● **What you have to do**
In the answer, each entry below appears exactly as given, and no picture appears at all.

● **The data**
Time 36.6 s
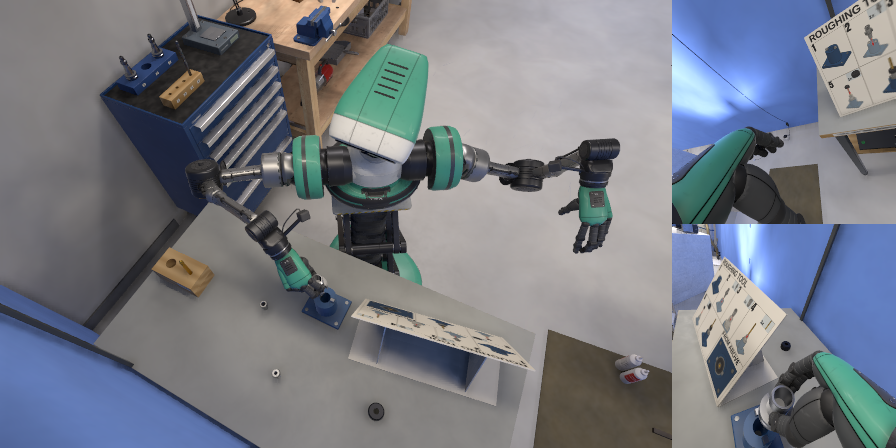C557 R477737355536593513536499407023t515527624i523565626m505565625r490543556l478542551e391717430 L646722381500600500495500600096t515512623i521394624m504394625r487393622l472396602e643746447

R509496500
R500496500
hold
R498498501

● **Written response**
Time 36.6 s
C557 R477737355536593513536499407023t515527624i523565626m505565625r490543556l478542551e391717430 L646722381500600500495500600096t515512623i521394624m504394625r487393622l472396602e643746447

R509496500
R500496500
hold
R498498501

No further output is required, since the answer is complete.